One of the great lesson of life is being able to stand still in the face of discomfort. If we are unable to welcome our uneasiness, then we have no other choice but to fix it, mask it or run away from it. Suddenly we find than our entire life is built around protecting us from pain. Our fears run our life. We begin to make choices based on what will lead to less discomfort. We walk around with a protective wall around our soul. We modify our life and avoid certain experiences, careers, mates, friendships, activities, emotions and situations that might stir up any kind of distress . And so we play it safe, never fully opening to life. And again this is a perfect example of the solution becoming more destructive than the original problem.
Here is a scenario, This wonderful person feels very lonely and is afraid of being and staying alone, so he/ she gets married to the first person who will have them and keep them company. They are no longer lonely, but out of fear and need they married a person that in the end was not a match for them. Soon they have a whole other set of problems, they exchanged being lonely for being miserable. That doesn’t sound much like a deal to me.
The problem with temporary fixes is that they are temporary. So of course the minute you find something or someone that covers up your fears or fills a need or void, then you are ultimately faced with another, more complicated problem which is, how to keep that situation or person in place. At this point the fear of loss comes up. People who are afraid of being broke, of not having enough, who have a deep need for safety, don’t feel any safer and freer once they become rich. They usually never have enough and whatever they do have, they cannot enjoy because they worry about keeping it safe and not losing it or having it taken away from them. In the end, any choice or action that is based on fear can only lead back to fear.
By not staying still with our fears and our struggles and opening our self to the lessons they bring, we are only able to put temporary bandages on them.
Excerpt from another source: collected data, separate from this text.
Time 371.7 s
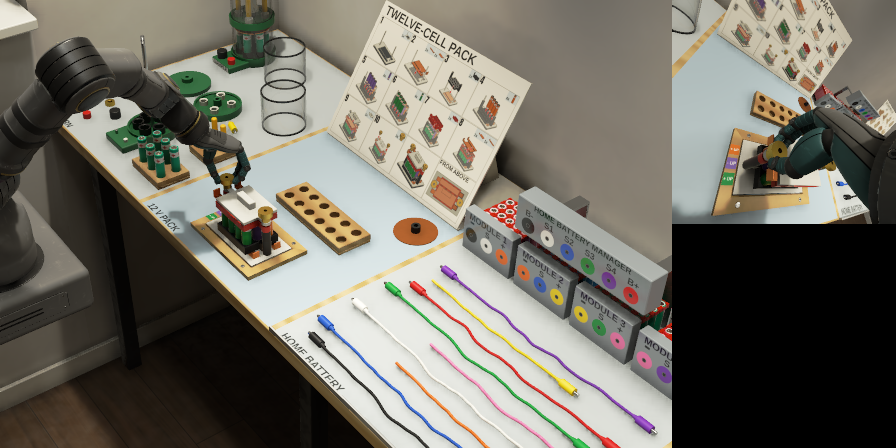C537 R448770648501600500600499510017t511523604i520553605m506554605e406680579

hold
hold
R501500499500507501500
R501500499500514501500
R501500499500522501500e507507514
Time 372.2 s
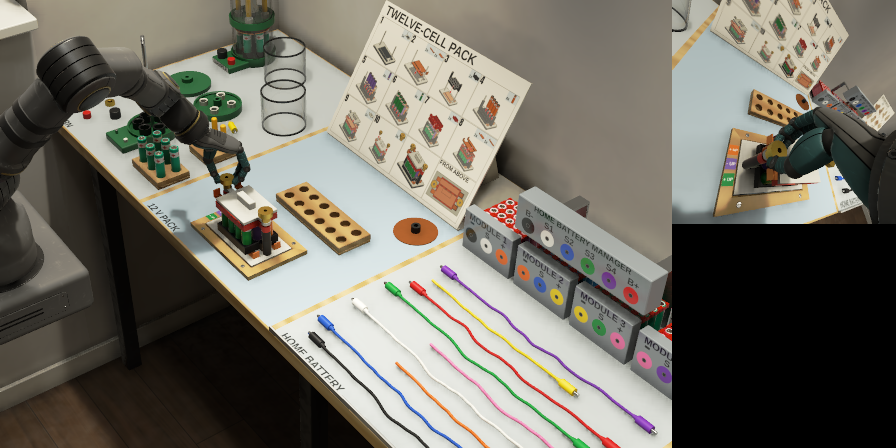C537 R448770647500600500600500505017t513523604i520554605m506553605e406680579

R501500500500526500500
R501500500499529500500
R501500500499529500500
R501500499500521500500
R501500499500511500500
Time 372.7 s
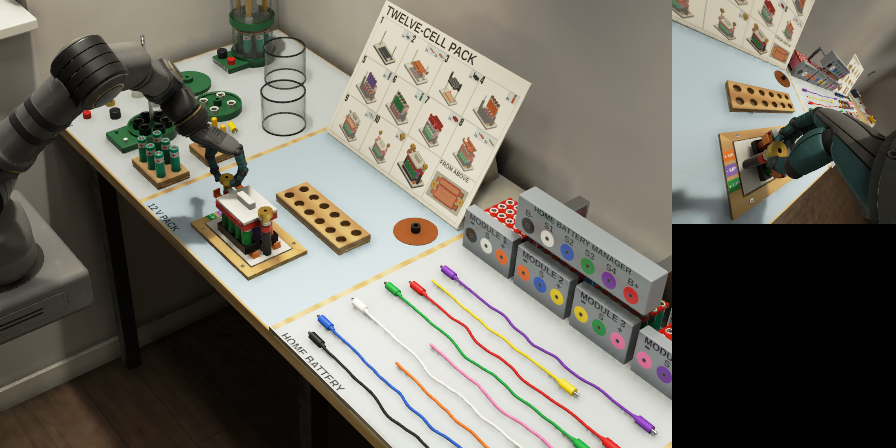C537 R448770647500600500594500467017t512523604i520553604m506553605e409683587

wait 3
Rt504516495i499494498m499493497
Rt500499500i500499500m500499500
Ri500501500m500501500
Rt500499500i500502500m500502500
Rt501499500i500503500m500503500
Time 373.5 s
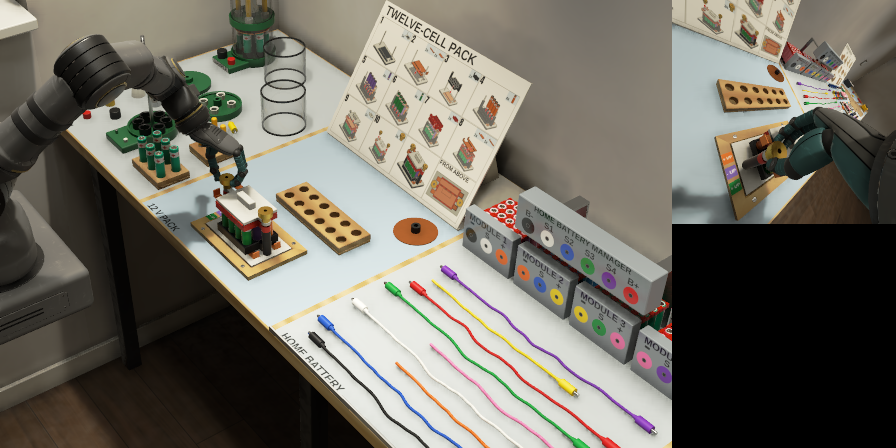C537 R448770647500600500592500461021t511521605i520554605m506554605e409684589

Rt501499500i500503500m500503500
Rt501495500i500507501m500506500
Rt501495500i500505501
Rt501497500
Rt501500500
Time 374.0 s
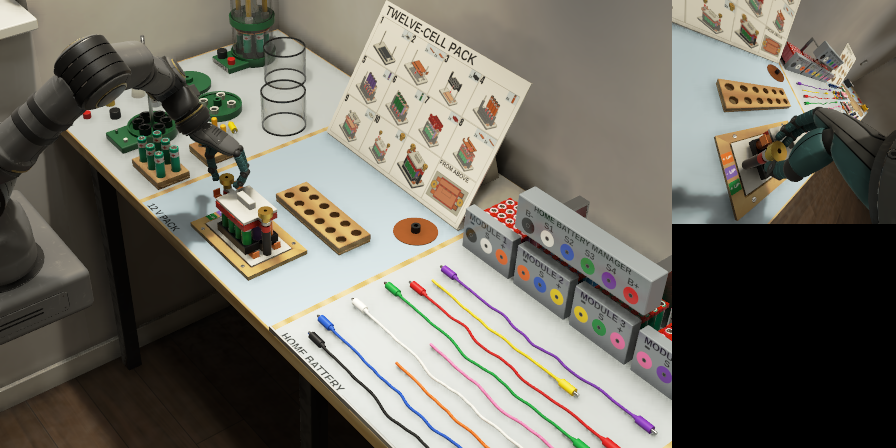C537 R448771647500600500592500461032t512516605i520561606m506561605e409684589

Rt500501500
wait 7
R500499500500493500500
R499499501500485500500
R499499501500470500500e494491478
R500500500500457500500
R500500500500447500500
If on the other hand we can ease into them and not jump into action and cover up mode, we can then get to the root of them and find the freedom that comes from putting down our heavy baggage.
How do we free our self, you ask? By having the courage and patience to stay with whatever comes up. Something or someone rubs you the wrong way, brings up some kind of unease and suddenly you find that can’t wait to get rid of it or run away; that’s great news, that person, situation and emotion is a catalyst for growth and change, a door towards freedom. Stay with it, do nothing. Of course if your hand is on a hot stove by all mean remove it, use good judgment here.
The trick to staying connected and open to turmoil and getting to the root of our discomfort is breathing. Breathe into it and through it as you observe the feelings, sensations and thought flowing through you. That is essentially why we sigh, the body knows instinctively that the breath is a bridge to freedom and the best available tool we have for releasing whatever negative energies comes up.
Breathe up…

Live fully, live joyfully, live kindly.